O livro fez sucesso, e consequentemente, Carolina Maria de Jesus conseguiu sair da vida de
miséria, saiu de Canindé e foi morar em um bairro de classe média na capital de São Paulo.
Pedaços de Fome e Provérbios foram os seus outros livros publicados em vida. Morreu em
1977, de insuficiência respiratória, outras seis obras póstumas foram publicadas após a sua
morte.

A obra foi publicada no gênero literário diário, essa escolha foi de grande significado, pois,
assim, Carolina pôde expressar a real forma que o povo enxerga o seu mundo. O livro foi
publicado no português padrão e não padrão, em respeito a linguagem da autora. A linguagem
não padrão presente no livro não contraria a língua portuguesa, uma vez que a mesma não é
neutra, não existe uma só língua, estática e imutável.
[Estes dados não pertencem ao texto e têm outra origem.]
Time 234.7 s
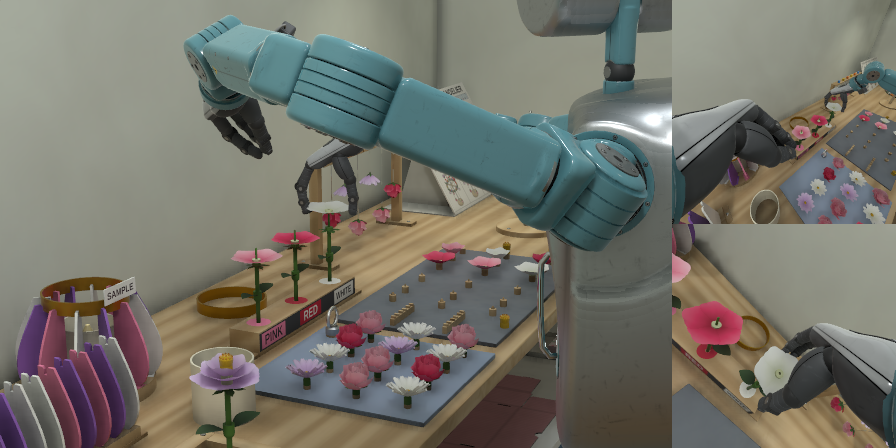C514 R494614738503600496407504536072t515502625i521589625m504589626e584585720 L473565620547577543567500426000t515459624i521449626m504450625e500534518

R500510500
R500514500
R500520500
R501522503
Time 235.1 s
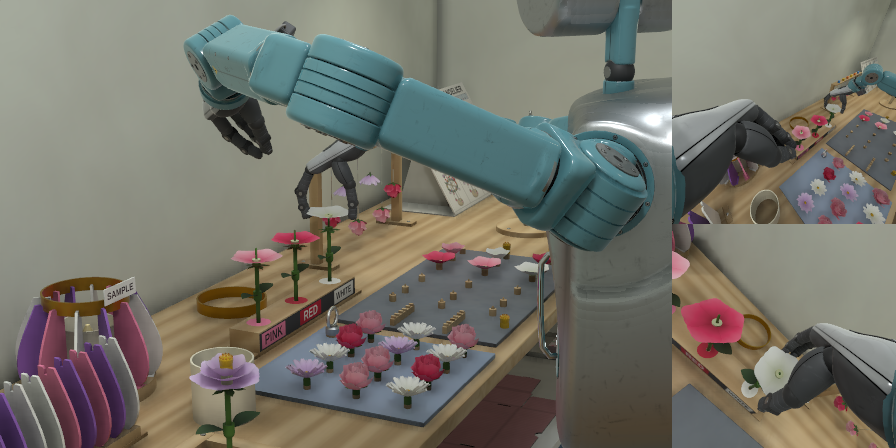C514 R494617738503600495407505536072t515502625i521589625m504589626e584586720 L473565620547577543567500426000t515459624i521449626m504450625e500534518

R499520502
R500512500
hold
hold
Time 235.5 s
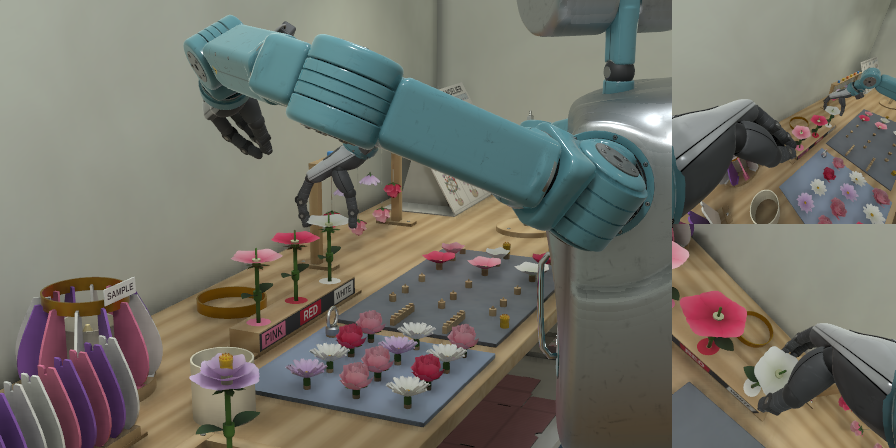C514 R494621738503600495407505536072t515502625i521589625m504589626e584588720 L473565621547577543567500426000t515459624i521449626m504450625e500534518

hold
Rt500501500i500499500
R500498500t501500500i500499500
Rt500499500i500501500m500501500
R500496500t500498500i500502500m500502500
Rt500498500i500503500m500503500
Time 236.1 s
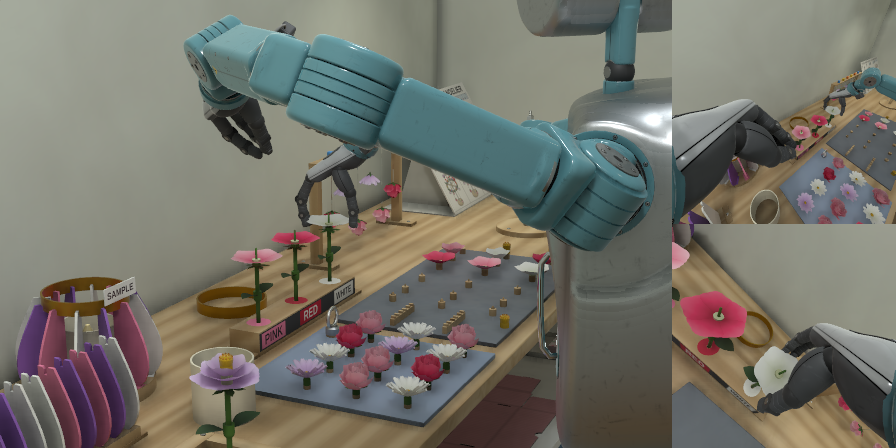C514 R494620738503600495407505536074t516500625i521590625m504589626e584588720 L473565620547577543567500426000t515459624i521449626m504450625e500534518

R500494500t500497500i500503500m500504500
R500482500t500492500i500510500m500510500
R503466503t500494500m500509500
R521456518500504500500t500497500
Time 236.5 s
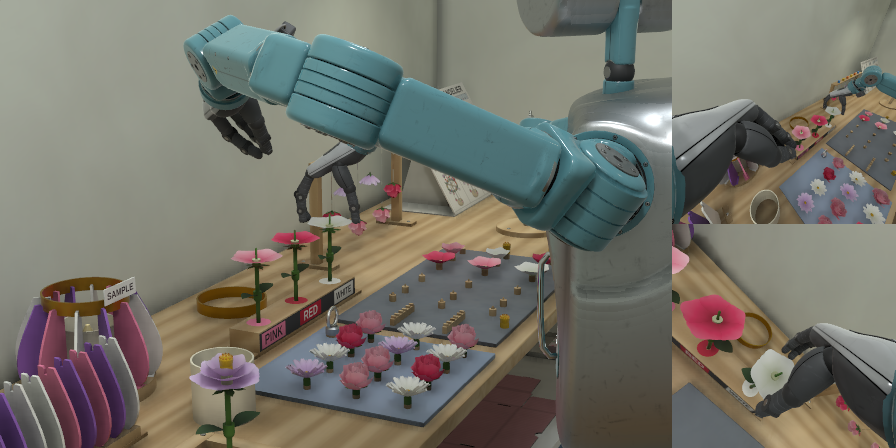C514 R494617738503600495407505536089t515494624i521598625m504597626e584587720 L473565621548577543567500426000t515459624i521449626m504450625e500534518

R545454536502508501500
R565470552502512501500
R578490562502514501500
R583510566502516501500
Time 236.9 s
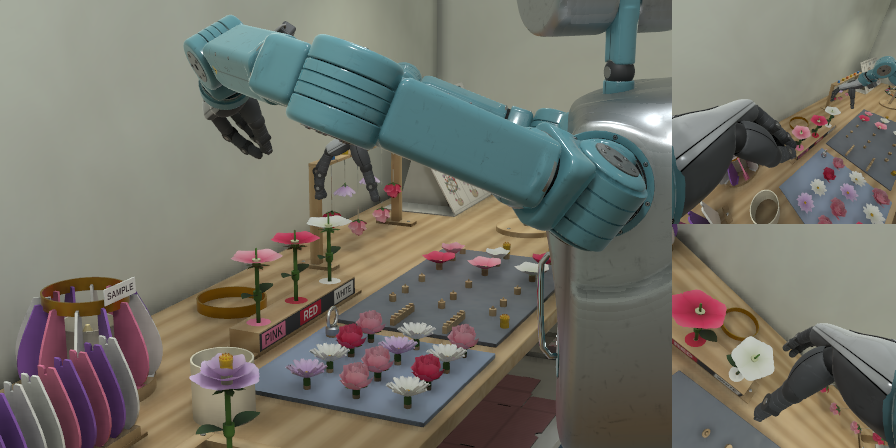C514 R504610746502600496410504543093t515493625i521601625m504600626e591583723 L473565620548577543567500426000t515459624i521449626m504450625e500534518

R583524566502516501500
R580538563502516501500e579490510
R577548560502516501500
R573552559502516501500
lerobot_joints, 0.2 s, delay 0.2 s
Na obra de Marcos Bagno (2006), a personagem Irene diz que:

O português não-padrão é a língua da grande maioria pobre e dos analfabetos do nosso


povo, Verinha. É também, consequentemente, a língua das crianças pobres e carentes
que frequentam as escolas públicas.” (BAGNO, 2006, p.31).
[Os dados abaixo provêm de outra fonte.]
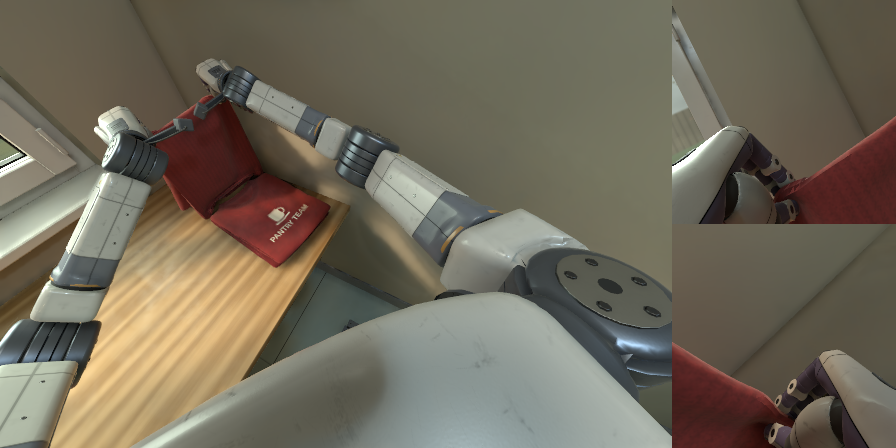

A linguagem de Carolina está carregada de valor social e cultural, e isso foi respeitado na
publicação da obra.

Na obra, é possível perceber que Carolina Maria de Jesus troca o uso do L pelo R. É importante
ressaltar que isto não é um erro. “Dizer pranta no lugar de planta não é um erro: é um fenômeno
chamado rotacismo, que acontece nas mais diversas regiões do país e que participou da
formação da língua portuguesa padrão ao longo dos séculos.” (BAGNO, 2006 P.38).

A obra Quarto de Despejo – Diário de uma favelada, traz uma linguagem corporificada na
escrita, e é por meio dela que a autora apresenta os seus discursos, fazendo uma alusão à sua
vida difícil na favela, ao descaso político em relação aos pobres, negros e favelados, ao mundo
de trabalho dos indivíduos marginalizados, a situação econômica da época, sua percepção
acerca do amor, família, amizades, o desejo de sair da favela para viver em um lugar melhor.
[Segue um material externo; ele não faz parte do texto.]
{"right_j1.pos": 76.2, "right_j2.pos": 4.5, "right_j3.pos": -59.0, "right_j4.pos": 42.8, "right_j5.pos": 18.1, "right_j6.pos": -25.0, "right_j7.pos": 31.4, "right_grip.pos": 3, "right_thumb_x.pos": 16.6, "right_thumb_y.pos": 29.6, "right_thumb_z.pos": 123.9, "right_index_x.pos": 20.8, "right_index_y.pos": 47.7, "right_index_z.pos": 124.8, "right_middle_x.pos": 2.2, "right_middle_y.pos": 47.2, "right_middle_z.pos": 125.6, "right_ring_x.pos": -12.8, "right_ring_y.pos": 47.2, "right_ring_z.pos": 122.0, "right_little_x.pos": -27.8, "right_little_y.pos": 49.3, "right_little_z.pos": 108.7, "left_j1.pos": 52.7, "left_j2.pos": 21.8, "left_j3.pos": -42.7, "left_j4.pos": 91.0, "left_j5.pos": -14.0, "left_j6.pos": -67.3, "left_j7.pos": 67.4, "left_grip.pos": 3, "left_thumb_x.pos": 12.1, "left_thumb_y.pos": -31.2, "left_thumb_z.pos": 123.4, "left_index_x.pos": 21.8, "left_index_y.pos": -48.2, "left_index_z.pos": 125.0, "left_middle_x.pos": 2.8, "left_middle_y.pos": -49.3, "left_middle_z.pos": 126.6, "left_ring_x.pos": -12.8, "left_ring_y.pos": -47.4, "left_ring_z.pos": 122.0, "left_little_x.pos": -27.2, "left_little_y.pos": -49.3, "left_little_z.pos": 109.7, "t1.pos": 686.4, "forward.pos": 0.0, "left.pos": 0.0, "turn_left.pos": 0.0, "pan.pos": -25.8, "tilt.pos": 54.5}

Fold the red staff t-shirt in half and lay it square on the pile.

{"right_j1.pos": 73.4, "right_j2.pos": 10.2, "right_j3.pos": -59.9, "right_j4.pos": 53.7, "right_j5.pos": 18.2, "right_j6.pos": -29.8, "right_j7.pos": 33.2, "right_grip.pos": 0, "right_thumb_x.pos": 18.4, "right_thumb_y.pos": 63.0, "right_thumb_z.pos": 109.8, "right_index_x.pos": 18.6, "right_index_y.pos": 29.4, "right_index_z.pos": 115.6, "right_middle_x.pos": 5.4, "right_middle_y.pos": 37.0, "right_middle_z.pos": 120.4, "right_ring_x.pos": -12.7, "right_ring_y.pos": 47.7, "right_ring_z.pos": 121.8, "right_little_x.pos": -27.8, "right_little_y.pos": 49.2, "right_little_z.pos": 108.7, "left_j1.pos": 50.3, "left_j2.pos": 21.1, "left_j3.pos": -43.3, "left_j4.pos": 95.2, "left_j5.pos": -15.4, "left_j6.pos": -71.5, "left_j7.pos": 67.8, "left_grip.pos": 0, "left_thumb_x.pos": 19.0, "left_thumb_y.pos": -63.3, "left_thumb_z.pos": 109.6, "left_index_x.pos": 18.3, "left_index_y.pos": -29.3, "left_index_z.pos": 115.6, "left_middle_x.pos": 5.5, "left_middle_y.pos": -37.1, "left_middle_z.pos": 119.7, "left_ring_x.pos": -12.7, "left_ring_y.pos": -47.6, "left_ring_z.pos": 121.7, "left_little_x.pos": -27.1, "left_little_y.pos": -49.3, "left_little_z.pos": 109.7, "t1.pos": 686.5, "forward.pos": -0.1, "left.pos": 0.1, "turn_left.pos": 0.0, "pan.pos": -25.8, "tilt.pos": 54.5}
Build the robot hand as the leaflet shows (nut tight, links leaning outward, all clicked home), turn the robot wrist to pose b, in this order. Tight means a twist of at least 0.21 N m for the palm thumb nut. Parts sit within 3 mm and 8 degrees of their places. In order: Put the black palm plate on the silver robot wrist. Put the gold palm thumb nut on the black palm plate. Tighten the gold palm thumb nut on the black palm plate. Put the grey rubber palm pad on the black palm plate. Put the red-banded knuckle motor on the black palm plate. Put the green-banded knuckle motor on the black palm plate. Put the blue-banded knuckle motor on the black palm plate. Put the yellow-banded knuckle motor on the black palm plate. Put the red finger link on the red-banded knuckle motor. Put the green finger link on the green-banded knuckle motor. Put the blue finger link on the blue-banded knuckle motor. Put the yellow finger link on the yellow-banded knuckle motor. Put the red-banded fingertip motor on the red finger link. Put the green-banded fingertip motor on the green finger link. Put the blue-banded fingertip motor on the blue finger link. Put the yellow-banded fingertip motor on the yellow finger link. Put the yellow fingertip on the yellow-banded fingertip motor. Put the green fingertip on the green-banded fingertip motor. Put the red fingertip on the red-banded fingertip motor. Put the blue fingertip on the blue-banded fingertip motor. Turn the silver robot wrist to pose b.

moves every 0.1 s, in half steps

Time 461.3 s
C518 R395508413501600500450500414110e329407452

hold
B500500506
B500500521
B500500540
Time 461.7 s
Carolina Maria de Jesus usa da linguagem como uma válvula de escape, uma distração em meio
a dureza do cotidiano. A obra apresenta denúncia social e resistência, alguns trechos vêm
trazendo essa denúncia e resistência, como: “Quem não conhece a fome há de dizer: ‘quem
escreve isso é louco’. Mas quem passa fome há de dizer: ‘muito bem, Carolina’. Os gêneros
alimentícios de ser ao alcance de todos” (JESUS, 2014, p38), “Eu classifico São Paulo assim:
o palácio é a sala de jantar e a cidade é o jardim. E a favela é quintal onde jogam os lixos”
(JESUS. 2014, p.32), “Estou residindo na favela. Mas se Deus me ajudar hei de mudar daqui.
Espero que os políticos estingue as favelas.” (JESUS, 2014, p.17), “É que eu estou escrevendo
um livro, para vendê-lo. Viso com esse dinheiro comprar um terreno para eu sair da favela.”
(JESUS, 2014 (p.24).

A obra de Carolina Maria de Jesus é atemporal, pois, apesar de ter sido publicado em 1960, há
63 anos atrás, a realidade da favela e a vida de miséria dos pobres não mudou. Os mesmos
problemas ainda são enfrentados, ainda existem muitos pobres que criam os seus filhos com
dificuldade, as favelas ainda são negligenciadas e marginalizadas, os alimentos ainda estão com
os custos elevados, as crianças ricas ainda brincam com seus brinquedos preferidos enquanto
os pobres acompanham os pais no trabalho, a solidão da mulher preta ainda é latente. Essas e
outras problemáticas apresentadas na obra, ainda perduram nos dias de hoje.